Upper tract urothelial carcinoma (UTUC) is a rare and biologically distinct subset of urothelial malignancies, comprising approximately 5-10% of urothelial cancers. UTUC presents unique diagnostic and therapeutic challenges, with both a higher likelihood of invasive disease at presentation and a less favorable prognosis compared to urothelial carcinoma of the bladder. Current treatment strategies for UTUC are largely derived from bladder cancer studies, underscoring the need for UTUC-directed research. This review provides a comprehensive overview of UTUC, encompassing diagnostic approaches, systemic and intraluminal therapies, surgical management, and future directions. A narrative review was conducted synthesizing evidence from guideline-based recommendations, retrospective and prospective clinical studies, and ongoing trials focused on UTUC. Neoadjuvant cisplatin-based chemotherapy is increasingly preferred in UTUC due to the risk of postoperative renal impairment that may preclude adjuvant cisplatin use. Surgical management includes kidney-sparing approaches and radical nephroureterectomy (RNU), with selection guided by tumor risk and patient comorbidities. While endoscopic management (EM) preserves renal function, it carries a higher recurrence and surveillance burden; RNU remains standard for high-risk cases. Systemic therapy for advanced and metastatic UTUC mirrors that of bladder urothelial carcinoma. Enfortumab vedotin (EV) plus pembrolizumab showed superior efficacy over chemotherapy in the EV-302 trial, with improved response rate, progression-free survival, and overall survival across subgroups, including UTUC. For patients ineligible for EV, the CheckMate-901 study supported first-line chemoimmunotherapy with gemcitabine, cisplatin, and nivolumab. Further systemic therapy strategies include maintenance avelumab post-chemotherapy (JAVELIN Bladder 100), targeted therapies such as erdafitinib (THOR trial), and trastuzumab deruxtecan (DESTINY-PanTumor02) in FGFR2/3-altered and HER2-positive disease, respectively. Historically, the therapeutic landscape of UTUC has been extrapolated from bladder cancer; however, ongoing research specific to UTUC is deriving more precise regimens involving the use of immune checkpoint inhibitors, antibody-drug conjugates, and biomarker-driven therapies.

摘要

上尿路尿路上皮癌(UTUC)是尿路上皮恶性肿瘤中一种罕见且生物学特性独特的亚型,约占尿路上皮癌的5%-10%。UTUC存在独特的诊断和治疗挑战,与膀胱癌相比,其在初诊时侵袭性疾病的可能性更高,预后也更差。

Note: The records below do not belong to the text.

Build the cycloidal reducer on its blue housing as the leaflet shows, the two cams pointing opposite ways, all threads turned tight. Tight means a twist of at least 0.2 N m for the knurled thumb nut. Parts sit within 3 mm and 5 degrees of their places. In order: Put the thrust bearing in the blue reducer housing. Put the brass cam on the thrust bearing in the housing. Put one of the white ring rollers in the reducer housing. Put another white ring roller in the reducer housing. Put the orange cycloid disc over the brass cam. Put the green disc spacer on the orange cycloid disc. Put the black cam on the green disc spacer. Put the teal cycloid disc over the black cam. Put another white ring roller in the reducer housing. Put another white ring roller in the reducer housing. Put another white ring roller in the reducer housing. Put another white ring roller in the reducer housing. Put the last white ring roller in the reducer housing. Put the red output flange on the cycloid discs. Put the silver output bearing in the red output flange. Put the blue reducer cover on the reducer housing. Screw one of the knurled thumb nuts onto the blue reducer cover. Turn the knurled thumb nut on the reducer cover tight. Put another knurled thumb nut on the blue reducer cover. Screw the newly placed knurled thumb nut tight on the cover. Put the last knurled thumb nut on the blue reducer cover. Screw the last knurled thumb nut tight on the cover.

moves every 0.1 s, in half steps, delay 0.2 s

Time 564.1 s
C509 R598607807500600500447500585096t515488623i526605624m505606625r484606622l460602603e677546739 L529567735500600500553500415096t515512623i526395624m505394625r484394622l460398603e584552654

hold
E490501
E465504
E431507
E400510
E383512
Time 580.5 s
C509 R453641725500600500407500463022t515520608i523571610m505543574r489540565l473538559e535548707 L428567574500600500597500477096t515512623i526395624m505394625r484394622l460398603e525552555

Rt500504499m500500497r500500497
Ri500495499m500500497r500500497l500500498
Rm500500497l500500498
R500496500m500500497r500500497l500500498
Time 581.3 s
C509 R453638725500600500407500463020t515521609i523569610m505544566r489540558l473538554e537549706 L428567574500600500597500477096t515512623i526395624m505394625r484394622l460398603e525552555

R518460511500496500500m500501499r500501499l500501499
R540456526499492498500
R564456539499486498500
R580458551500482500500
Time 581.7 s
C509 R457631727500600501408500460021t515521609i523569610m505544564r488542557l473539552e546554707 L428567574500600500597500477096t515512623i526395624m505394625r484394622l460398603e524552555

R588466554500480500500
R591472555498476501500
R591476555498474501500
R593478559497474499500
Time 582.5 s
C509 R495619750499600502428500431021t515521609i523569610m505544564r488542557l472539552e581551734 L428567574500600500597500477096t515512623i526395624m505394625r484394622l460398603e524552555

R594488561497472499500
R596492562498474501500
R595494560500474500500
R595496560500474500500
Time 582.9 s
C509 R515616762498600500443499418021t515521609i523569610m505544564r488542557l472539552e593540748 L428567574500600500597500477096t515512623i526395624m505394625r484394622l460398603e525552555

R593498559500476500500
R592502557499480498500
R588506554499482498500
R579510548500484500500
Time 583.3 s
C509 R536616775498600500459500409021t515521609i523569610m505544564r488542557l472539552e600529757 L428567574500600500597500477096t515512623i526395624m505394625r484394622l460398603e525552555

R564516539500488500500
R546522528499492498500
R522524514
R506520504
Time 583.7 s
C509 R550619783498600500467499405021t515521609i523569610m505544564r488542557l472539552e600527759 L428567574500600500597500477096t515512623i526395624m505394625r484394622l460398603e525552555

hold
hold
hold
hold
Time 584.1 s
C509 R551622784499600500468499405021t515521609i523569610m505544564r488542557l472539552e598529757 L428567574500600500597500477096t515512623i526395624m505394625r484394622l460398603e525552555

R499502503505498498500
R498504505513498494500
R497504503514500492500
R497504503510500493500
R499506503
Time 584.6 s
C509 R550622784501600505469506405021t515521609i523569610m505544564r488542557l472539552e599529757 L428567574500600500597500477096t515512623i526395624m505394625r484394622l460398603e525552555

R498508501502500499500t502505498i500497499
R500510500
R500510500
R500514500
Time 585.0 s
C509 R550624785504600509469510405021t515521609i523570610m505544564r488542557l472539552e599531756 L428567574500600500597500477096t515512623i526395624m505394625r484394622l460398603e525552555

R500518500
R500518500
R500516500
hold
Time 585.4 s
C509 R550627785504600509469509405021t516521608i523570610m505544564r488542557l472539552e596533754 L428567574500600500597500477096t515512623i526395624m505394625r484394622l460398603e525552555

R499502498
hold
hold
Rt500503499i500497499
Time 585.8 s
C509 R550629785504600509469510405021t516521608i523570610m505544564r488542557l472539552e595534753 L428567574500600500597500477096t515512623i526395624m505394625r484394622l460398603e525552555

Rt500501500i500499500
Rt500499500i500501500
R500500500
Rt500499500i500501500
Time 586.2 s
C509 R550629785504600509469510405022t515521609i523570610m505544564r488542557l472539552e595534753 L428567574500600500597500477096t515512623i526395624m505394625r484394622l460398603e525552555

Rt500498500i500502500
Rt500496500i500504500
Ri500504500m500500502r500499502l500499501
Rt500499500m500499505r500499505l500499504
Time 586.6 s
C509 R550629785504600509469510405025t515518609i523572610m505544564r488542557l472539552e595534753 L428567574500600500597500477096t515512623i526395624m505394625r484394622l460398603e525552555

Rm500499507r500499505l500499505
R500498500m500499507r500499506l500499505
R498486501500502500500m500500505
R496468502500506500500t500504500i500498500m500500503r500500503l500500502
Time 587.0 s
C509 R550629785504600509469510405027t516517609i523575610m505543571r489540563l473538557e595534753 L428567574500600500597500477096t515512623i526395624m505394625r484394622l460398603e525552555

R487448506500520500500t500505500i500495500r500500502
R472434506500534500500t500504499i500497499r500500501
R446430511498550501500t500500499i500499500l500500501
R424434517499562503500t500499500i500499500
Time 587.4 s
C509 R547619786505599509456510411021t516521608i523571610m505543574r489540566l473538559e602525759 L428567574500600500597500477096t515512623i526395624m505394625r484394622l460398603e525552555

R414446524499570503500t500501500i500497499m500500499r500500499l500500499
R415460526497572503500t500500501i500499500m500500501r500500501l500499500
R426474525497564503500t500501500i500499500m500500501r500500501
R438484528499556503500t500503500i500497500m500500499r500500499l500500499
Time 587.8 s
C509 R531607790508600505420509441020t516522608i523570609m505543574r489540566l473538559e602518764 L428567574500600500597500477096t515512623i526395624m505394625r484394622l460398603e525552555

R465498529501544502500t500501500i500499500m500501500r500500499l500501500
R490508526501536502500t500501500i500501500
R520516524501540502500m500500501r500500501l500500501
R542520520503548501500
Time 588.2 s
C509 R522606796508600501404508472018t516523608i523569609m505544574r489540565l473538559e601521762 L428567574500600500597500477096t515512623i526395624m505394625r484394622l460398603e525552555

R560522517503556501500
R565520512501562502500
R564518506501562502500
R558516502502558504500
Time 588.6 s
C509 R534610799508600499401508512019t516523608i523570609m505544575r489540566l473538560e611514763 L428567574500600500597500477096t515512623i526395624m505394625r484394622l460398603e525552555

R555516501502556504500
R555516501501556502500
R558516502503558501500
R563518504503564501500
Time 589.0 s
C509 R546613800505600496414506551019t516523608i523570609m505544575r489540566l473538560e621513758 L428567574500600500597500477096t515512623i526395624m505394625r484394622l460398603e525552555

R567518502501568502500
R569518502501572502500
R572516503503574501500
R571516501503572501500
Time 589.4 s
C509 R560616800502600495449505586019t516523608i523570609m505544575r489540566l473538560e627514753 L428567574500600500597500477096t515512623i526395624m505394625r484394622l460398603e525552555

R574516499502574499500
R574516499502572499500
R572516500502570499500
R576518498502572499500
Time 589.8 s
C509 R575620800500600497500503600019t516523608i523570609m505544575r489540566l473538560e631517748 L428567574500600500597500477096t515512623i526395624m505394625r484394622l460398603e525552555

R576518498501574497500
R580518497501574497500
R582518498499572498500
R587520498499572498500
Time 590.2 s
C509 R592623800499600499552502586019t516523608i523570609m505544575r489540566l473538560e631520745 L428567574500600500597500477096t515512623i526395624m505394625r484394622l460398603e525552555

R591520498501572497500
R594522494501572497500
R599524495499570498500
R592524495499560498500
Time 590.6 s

目前UTUC的治疗策略很大程度上源自膀胱癌研究,这凸显了针对UTUC开展研究的必要性。本综述全面概述了UTUC,涵盖诊断方法、全身和腔内治疗、手术管理及未来方向。通过对基于指南的推荐、回顾性和前瞻性临床研究以及针对UTUC的正在进行的试验的证据进行综合分析,进行了一项叙述性综述。由于术后肾功能损害可能会妨碍辅助性顺铂的使用,基于顺铂的新辅助化疗在UTUC中越来越受到青睐。手术管理包括保留肾的方法和根治性肾输尿管切除术(RNU),其选择由肿瘤风险和患者合并症决定。虽然内镜治疗(EM)可保留肾功能,但它具有更高的复发率和监测负担;RNU仍是高危病例的标准治疗方法。晚期和转移性UTUC的全身治疗与膀胱尿路上皮癌相似。在EV-302试验中,恩沃利单抗(EV)联合帕博利珠单抗显示出优于化疗的疗效,在包括UTUC在内的各亚组中,缓解率、无进展生存期和总生存期均有所改善。对于不符合EV治疗条件的患者,CheckMate-901研究支持使用吉西他滨、顺铂和纳武利尤单抗进行一线化疗免疫治疗。进一步的全身治疗策略包括化疗后使用阿维鲁单抗维持治疗(JAVELIN Bladder 100)、针对FGFR2/3改变和HER2阳性疾病分别使用厄达替尼(THOR试验)和曲妥珠单抗德鲁替康(DESTINY-PanTumor02)等靶向治疗。从历史上看,UTUC的治疗格局是从膀胱癌推断而来的;然而,目前针对UTUC的研究正在得出更精确的治疗方案,包括使用免疫检查点抑制剂、抗体药物偶联物和生物标志物驱动的疗法。